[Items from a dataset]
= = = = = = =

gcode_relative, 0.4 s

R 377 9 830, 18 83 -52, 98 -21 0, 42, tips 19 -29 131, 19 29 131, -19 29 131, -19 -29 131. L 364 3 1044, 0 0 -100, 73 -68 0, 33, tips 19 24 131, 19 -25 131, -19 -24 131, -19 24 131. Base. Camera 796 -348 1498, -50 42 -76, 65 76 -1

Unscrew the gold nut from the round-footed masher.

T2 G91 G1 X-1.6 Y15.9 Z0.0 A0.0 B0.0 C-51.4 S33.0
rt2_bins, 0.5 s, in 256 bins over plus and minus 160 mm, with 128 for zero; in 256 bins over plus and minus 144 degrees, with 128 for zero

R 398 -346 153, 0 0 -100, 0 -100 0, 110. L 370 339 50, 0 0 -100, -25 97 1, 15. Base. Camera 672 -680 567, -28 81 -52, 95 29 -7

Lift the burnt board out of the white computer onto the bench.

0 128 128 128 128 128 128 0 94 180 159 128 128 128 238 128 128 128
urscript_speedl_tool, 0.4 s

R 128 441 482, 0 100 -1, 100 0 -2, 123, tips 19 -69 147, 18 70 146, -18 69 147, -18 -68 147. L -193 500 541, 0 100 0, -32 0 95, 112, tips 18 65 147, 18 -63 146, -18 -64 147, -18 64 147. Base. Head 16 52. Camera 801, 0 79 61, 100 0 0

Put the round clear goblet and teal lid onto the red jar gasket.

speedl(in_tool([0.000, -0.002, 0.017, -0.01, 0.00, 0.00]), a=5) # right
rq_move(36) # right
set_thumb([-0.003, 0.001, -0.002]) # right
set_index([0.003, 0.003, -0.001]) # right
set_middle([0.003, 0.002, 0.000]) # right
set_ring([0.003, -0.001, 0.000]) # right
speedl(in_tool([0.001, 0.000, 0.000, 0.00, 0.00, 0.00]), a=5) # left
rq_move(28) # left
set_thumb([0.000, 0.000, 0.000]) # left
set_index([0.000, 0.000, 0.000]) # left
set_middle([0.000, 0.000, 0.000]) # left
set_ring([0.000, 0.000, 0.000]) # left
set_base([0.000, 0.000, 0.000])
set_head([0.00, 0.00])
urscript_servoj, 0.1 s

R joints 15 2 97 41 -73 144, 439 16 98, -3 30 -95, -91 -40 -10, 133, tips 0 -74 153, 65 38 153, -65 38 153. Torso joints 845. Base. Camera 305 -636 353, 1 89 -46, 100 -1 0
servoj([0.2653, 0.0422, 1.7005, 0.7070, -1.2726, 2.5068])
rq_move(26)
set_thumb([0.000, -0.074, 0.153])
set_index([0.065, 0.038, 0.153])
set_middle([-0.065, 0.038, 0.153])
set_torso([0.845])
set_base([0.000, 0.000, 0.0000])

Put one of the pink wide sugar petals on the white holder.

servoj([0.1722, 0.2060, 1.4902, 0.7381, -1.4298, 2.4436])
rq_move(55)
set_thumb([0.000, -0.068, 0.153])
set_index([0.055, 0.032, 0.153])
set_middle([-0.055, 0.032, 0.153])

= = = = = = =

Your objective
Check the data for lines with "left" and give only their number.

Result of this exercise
6